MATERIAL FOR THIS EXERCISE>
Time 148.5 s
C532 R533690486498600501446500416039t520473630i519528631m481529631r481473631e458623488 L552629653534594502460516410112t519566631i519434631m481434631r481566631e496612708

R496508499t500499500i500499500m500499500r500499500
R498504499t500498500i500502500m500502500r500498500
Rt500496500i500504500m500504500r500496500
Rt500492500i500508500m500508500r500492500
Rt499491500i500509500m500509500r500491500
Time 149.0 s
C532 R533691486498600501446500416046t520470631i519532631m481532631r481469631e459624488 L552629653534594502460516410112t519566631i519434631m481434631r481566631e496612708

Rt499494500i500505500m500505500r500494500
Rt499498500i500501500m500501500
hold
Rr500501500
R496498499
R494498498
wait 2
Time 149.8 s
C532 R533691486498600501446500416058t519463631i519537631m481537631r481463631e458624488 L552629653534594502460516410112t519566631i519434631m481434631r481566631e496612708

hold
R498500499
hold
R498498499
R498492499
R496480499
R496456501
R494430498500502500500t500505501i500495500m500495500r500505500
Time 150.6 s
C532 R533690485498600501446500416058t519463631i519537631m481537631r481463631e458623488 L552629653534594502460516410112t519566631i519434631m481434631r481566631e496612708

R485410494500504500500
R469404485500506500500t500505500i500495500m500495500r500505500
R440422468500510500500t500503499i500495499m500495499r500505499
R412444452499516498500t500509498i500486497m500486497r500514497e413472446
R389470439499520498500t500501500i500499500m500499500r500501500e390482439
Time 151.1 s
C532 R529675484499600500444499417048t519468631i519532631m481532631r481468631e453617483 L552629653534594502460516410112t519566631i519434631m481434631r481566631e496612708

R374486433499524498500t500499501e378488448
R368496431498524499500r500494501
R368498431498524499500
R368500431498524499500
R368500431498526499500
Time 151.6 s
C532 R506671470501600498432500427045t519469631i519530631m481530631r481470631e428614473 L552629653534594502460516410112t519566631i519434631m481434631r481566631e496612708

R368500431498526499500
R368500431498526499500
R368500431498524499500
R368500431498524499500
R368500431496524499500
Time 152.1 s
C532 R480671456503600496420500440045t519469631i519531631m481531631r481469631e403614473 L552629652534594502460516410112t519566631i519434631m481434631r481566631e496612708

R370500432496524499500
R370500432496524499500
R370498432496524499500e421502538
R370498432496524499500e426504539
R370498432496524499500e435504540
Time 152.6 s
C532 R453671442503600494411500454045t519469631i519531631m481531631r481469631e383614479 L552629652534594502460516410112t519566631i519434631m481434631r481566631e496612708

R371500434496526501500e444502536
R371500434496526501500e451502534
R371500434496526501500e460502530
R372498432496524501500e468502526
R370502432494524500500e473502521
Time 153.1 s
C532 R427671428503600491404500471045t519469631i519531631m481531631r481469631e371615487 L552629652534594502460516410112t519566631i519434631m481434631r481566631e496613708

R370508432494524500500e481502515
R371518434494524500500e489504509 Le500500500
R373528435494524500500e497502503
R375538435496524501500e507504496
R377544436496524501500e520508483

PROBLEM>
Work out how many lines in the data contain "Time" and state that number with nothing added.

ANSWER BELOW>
9